I have to check that the rational solutions of $x^3+y^3+z^3=1$ are given by giving rationals values to $(s,t)$ at the formulas:
$$x(s,t)=\frac{3t-\frac{1}{3}(s^2+st+t^2)^2}{t(s^2+st+t^2)-3}$$
$$y(s,t)=\frac{3s+3t+\frac{1}{3}(s^2+st+t^2)^2}{t(s^2+st+t^2)-3}$$
$$z(s,t)=\frac{-3-(s^2+st+t^2)(s+t)}{t(s^2+st+t^2)-3}$$
After some dirty work, I can see that these expressions for $x,y,z$ satisfy the equation $x^3+y^3+z^3=1$, but I still have to see that all the rational solutions are of that form, and I don't know how to approach this (it is necessary, because there could be other solutions that can't be expressed as above, and then these formulas wouldn't be a complete solution).

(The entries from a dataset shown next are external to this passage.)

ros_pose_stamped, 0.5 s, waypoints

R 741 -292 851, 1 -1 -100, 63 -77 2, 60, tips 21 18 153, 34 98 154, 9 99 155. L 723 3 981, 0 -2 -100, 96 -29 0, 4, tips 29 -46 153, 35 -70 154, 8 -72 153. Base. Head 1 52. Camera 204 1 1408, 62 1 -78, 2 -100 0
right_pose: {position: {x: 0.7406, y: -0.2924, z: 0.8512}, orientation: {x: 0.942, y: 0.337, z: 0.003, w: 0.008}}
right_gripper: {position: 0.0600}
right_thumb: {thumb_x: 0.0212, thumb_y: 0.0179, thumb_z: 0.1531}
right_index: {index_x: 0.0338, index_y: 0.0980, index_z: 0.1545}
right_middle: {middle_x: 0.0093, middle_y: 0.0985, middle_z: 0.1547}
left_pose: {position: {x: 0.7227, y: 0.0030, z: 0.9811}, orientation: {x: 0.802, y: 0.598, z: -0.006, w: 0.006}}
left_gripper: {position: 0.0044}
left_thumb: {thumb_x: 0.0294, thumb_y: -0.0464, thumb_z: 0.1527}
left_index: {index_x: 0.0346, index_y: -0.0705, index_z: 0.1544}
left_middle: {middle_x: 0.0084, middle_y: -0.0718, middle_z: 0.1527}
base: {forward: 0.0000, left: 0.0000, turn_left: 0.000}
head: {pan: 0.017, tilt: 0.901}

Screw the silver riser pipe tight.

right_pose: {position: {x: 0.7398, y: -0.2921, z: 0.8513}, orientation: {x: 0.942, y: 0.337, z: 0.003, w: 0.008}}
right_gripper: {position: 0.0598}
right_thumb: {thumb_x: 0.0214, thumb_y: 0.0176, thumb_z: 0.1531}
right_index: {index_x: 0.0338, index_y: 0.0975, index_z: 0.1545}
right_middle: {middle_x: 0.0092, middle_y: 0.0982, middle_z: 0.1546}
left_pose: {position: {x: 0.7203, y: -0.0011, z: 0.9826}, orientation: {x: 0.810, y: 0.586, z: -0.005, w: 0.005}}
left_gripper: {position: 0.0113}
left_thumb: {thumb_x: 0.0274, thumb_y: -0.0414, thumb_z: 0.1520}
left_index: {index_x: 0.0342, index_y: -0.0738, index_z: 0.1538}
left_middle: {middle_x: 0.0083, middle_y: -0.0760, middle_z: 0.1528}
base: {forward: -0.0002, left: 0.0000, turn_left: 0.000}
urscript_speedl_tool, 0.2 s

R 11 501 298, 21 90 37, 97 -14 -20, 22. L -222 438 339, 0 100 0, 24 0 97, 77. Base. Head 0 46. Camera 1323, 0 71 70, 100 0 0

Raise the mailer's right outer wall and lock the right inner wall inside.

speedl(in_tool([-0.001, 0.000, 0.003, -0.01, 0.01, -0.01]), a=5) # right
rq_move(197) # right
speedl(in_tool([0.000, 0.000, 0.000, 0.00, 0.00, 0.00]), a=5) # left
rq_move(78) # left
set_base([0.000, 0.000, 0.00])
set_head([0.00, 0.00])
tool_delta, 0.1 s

Previously to this, I have found explicit expressions for the rational solutions of $x^2+y^2+z^2=1$ and the more general equation $x_1^2+...+x_n^2=1$, both through the stereographic projection. I have tried to do something similar with the cubic equation but it doesn't seem to work. I tried to transform it to the form $x^3+y^3+z^3=t^3$ and find the integer solutions to this, but I couldn't and I hardly found information about it on internet, and the little I've found doesn't match with the family of solutions I am working with (which is the one I'm interested in)
I genuinely don't know how to approach this, so I would appreciate any idea. Thanks.